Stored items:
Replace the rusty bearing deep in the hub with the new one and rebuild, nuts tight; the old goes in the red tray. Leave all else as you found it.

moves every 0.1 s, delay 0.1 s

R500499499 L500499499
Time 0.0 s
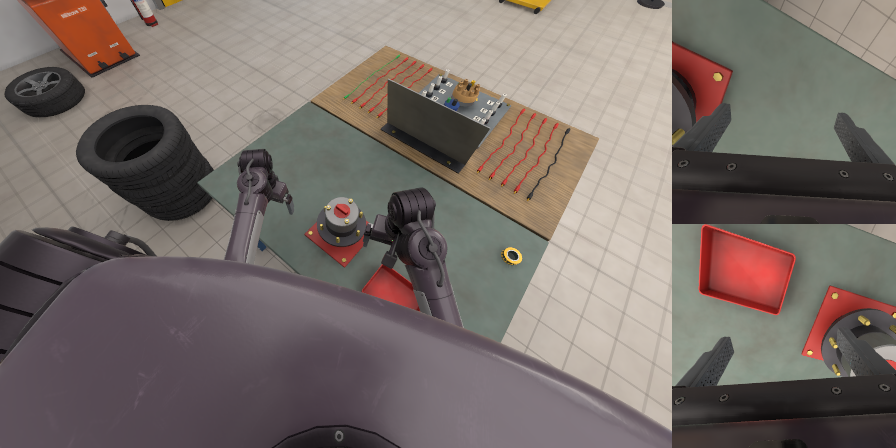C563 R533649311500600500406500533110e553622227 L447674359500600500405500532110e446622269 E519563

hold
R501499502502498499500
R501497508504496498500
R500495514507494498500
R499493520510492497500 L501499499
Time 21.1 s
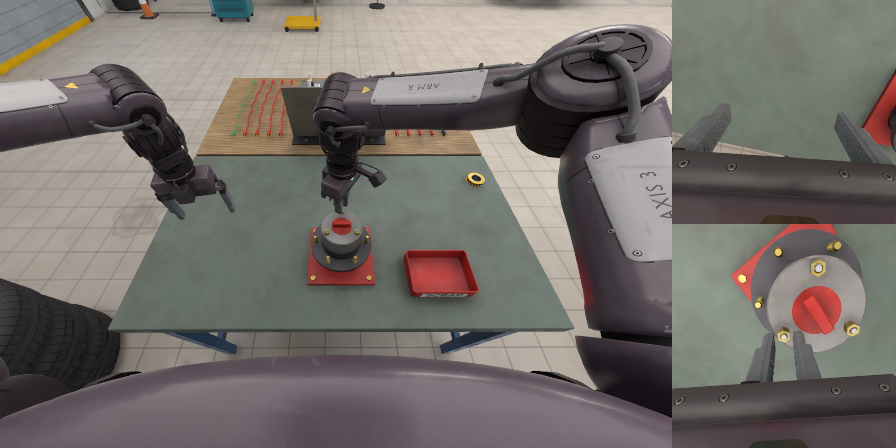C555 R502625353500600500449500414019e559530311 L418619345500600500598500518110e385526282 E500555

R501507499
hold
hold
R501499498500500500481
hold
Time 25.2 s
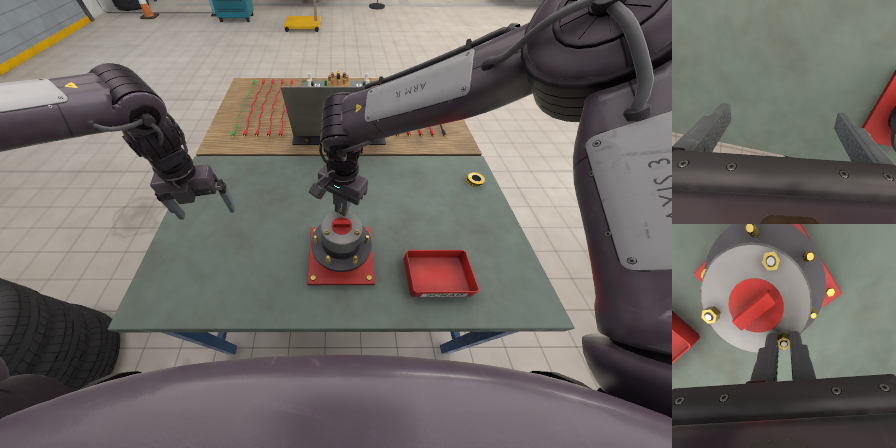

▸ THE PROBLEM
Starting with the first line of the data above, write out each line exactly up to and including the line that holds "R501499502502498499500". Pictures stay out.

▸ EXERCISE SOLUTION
Replace the rusty bearing deep in the hub with the new one and rebuild, nuts tight; the old goes in the red tray. Leave all else as you found it.

moves every 0.1 s, delay 0.1 s

R500499499 L500499499
Time 0.0 s
C563 R533649311500600500406500533110e553622227 L447674359500600500405500532110e446622269 E519563

hold
R501499502502498499500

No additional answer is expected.